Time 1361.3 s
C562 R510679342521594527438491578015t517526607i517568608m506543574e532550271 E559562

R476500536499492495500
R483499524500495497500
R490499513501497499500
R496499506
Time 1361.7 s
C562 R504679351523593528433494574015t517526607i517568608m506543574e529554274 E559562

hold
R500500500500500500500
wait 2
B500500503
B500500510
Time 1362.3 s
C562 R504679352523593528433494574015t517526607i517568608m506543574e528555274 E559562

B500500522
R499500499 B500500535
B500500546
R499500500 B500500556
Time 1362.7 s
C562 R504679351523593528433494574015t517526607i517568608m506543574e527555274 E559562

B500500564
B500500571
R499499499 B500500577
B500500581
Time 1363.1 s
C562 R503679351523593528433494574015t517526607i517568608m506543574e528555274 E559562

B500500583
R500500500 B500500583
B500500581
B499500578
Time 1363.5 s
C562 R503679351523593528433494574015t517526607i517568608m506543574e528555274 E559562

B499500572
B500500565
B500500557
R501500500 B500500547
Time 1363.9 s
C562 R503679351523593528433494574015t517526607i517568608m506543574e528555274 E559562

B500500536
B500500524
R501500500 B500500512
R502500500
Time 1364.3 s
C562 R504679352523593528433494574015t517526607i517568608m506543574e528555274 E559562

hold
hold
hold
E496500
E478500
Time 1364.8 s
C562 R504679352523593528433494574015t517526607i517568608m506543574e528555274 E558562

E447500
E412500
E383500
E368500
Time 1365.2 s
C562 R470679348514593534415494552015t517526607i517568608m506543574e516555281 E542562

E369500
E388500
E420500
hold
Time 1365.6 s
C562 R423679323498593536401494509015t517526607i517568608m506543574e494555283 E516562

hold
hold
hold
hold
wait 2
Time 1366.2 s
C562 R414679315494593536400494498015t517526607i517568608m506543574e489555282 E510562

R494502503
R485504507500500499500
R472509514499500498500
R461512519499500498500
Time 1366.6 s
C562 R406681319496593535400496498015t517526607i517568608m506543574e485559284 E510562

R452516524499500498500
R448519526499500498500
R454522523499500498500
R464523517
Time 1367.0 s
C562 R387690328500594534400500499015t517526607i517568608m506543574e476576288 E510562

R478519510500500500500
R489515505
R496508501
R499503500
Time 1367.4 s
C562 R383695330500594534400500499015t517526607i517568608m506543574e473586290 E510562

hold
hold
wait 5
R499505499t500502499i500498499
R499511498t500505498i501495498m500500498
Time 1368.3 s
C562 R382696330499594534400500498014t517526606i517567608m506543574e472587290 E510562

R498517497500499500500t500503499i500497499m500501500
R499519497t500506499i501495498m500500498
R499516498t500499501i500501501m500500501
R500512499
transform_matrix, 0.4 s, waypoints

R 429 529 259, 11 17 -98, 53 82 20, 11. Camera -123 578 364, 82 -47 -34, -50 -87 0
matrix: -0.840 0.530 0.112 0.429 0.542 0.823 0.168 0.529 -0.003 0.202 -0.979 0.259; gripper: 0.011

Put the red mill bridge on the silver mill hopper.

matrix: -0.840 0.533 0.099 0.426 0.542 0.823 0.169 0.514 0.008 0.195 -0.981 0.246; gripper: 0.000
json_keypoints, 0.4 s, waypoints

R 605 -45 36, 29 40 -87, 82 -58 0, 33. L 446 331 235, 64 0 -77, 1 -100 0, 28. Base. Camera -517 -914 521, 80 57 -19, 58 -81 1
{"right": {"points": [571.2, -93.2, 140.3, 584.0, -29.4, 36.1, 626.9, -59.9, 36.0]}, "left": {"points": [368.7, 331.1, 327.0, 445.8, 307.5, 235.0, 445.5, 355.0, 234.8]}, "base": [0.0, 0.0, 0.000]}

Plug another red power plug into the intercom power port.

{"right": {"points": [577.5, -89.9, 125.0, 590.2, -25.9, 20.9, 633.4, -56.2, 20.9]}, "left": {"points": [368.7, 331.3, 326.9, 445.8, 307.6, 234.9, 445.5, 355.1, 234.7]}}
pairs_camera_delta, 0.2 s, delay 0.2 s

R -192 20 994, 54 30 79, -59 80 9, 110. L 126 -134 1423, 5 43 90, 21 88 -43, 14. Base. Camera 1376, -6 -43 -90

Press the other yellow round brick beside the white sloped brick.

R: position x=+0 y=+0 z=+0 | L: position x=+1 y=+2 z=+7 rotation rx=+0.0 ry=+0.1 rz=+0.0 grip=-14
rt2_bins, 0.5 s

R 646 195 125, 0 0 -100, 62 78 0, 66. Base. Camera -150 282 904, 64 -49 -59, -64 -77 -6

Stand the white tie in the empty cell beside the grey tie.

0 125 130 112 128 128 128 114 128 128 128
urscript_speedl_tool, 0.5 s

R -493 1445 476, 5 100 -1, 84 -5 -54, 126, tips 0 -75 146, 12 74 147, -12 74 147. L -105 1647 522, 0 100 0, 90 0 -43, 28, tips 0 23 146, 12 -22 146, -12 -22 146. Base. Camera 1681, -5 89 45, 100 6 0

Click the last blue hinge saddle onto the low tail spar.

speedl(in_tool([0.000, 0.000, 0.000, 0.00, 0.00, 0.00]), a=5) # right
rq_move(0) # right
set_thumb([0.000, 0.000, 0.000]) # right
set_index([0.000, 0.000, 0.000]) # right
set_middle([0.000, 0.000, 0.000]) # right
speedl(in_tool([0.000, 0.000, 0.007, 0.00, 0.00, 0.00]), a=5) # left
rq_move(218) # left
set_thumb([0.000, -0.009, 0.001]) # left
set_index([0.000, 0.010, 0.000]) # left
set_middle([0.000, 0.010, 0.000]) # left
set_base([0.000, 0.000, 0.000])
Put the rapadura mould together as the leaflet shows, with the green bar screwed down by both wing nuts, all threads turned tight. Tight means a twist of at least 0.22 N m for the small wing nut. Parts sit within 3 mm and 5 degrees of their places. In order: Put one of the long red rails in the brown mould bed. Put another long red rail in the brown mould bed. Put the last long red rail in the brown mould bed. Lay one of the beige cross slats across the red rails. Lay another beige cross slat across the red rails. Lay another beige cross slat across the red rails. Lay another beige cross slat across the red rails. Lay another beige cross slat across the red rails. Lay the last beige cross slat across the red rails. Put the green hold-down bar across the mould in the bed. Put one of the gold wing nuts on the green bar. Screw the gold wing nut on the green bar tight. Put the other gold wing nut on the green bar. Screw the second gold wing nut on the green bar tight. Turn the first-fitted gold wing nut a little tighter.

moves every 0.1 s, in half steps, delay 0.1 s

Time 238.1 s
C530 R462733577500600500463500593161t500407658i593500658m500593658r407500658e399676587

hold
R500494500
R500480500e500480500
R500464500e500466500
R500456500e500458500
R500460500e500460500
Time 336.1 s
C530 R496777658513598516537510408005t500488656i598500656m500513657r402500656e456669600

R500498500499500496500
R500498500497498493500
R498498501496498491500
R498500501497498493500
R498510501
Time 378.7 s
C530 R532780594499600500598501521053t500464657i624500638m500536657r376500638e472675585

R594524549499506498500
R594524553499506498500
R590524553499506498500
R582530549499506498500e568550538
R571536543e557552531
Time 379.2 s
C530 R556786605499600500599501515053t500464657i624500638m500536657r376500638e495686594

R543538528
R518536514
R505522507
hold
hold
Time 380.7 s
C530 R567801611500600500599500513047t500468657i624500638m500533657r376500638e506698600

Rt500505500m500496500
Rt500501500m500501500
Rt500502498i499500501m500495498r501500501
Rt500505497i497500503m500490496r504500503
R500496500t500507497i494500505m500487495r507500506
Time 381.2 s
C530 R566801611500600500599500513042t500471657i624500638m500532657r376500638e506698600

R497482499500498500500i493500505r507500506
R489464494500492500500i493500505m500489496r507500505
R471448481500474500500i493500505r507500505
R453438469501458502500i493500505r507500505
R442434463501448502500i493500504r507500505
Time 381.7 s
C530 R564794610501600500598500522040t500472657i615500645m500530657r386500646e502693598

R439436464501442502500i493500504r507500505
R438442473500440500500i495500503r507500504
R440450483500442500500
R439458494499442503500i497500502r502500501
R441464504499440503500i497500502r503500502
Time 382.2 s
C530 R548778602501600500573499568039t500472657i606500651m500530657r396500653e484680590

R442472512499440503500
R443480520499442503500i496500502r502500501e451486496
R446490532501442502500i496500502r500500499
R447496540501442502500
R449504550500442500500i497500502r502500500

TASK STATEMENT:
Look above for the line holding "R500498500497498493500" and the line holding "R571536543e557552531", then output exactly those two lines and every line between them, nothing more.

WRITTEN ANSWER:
R500498500497498493500
R498498501496498491500
R498500501497498493500
R498510501
Time 378.7 s
C530 R532780594499600500598501521053t500464657i624500638m500536657r376500638e472675585

R594524549499506498500
R594524553499506498500
R590524553499506498500
R582530549499506498500e568550538
R571536543e557552531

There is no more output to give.